I will be among the first to laud the excellent performance and good business practice of thePhilippine Economic Zone Authority under Director General Lilia de Lima who retired June of last year. In our many interviews with Director de Lima over perhaps a decade, the gracious lady was the epitome of a great leader, incorruptible and relentless in pursuing her single mission: attract more foreign direct investments in the country. Kudos Madame Director General, we salute you.
PEZA is now under a new chief, Director General Charito Plaza who, we pleasantly note, is not wasting any time in continuing the world with new ideas heretofore untried. She is bent on developing new types of eco zones throughout the country, prominent among which is the development of a defence industrial economic zone. There are billions to be made in the defence sector, and Director Plaza knows this too well. These eco zones can be used to manufacture anything from airships to military equipment like tanks, from drones to combat clothing.
A 3,000 hectare space in Hermosa, Bataan is being eyed for this proposed development. The land was donated by the Mayor of Hermosa precisely for this development, aware of the employment potentials and other benefits to the town. Also, the proposed eco zone is situated strategically next to the existing 300-hectare arsenal of Camp HeneralAntonio Luna under the Dept. of National Defence.
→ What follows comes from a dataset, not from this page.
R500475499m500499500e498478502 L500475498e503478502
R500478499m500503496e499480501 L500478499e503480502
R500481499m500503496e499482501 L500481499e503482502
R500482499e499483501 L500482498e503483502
A private developer could be tapped to develop this huge property, and Director Plaza is now on the lookout for a competent, reliable partner for this.
According to PEZA, they are even open to exchange deals for investors willing to come in. Our Dept. of National Defence is in the process of modernizing the military and upgrading our equipment. Investors who come in may opt to pay their rents of the eco zone facility through much-needed products like military equipment, arms, etc. Even the Philippine National Police, also in need of modernization and upgrading of their equipment, could be one of the beneficiaries of such a deal and perhaps even the transfer of technology from these investors.
Currently, Armscor is the only local manufacturer legitimately exporting arms, and may I add that the company has made a name in the global arms trade because of their excellent firearms and ammunitions. Their Rock Island Armory in the United States has been featured on the cover of well-known arms magazines several times.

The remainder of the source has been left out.